Artık gelée'ün Fransızca içindeki anlamı hakkında daha fazla bilgi sahibi olduğunuza göre, seçilen örnekler aracılığıyla bunların nasıl kullanılacağını ve nasıl yapılacağını öğrenebilirsiniz. onları okuyun. Ve önerdiğimiz ilgili kelimeleri öğrenmeyi unutmayın. Web sitemiz sürekli olarak yeni kelimeler ve yeni örneklerle güncellenmektedir, böylece bilmediğiniz diğer kelimelerin anlamlarını Fransızca içinde arayabilirsiniz.

Fransızca hakkında bilginiz var mı

Fransızca (le français) bir Roman dilidir. İtalyanca, Portekizce ve İspanyolca gibi, bir zamanlar Roma İmparatorluğu'nda kullanılan popüler Latince'den gelir. Fransızca konuşan bir kişi veya ülke "Francophone" olarak adlandırılabilir. Fransızca 29 ülkede resmi dildir. Fransızca, Avrupa Birliği'nde en çok konuşulan dördüncü ana dildir. Fransızca, İngilizce ve Almanca'dan sonra AB'de üçüncü sırada yer alır ve İngilizce'den sonra en yaygın olarak öğretilen ikinci dildir. Dünyanın Fransızca konuşan nüfusunun çoğunluğu, birinci veya ikinci dil olarak Fransızca konuşabilen 34 ülke ve bölgeden yaklaşık 141 milyon Afrikalı ile Afrika'da yaşıyor.
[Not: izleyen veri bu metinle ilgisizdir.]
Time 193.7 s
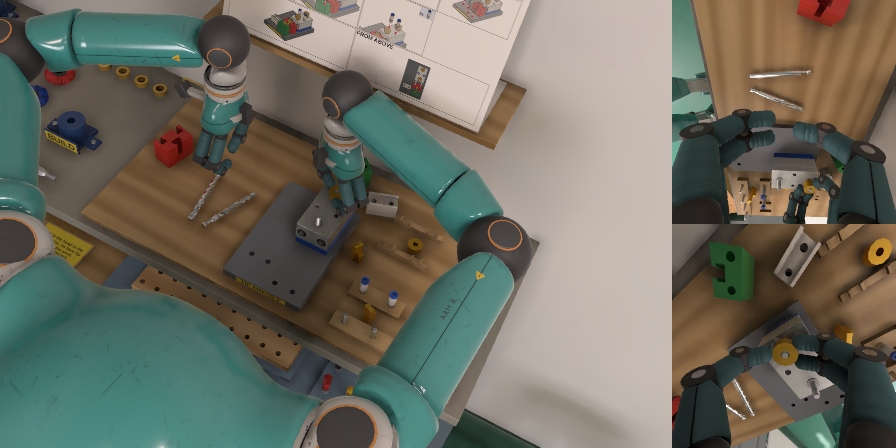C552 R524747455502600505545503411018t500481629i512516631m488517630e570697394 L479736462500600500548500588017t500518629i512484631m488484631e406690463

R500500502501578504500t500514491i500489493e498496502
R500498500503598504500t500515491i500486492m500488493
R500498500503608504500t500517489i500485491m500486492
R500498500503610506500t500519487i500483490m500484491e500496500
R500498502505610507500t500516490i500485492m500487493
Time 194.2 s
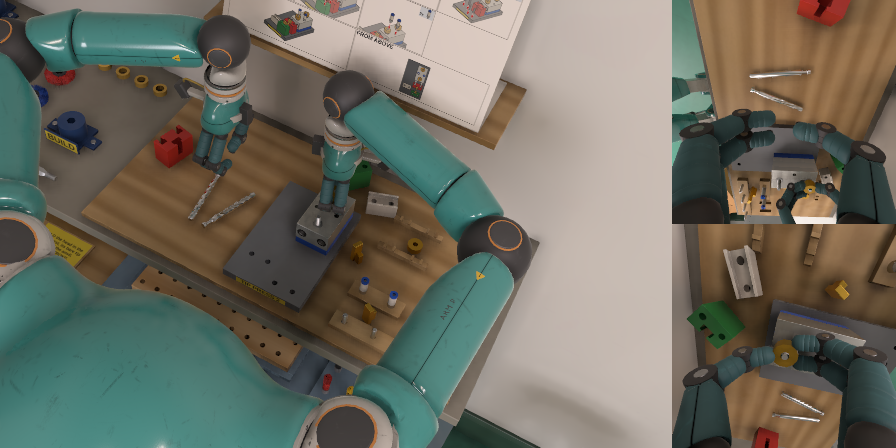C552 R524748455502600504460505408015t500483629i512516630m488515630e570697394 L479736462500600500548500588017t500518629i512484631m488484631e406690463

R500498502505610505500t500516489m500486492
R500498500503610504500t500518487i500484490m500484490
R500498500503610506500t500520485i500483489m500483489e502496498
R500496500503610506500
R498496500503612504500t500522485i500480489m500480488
Fransızca, Kanada'da İngilizce'den sonra en çok konuşulan ikinci dildir ve her ikisi de federal düzeyde resmi dildir. 9,5 milyon kişinin veya %29'unun birinci dili ve 2,07 milyon kişinin veya tüm Kanada nüfusunun %6'sının ikinci dilidir. Diğer kıtaların aksine, Fransızcanın Asya'da popülaritesi yoktur. Şu anda, Asya'daki hiçbir ülke Fransızca'yı resmi dil olarak tanımıyor.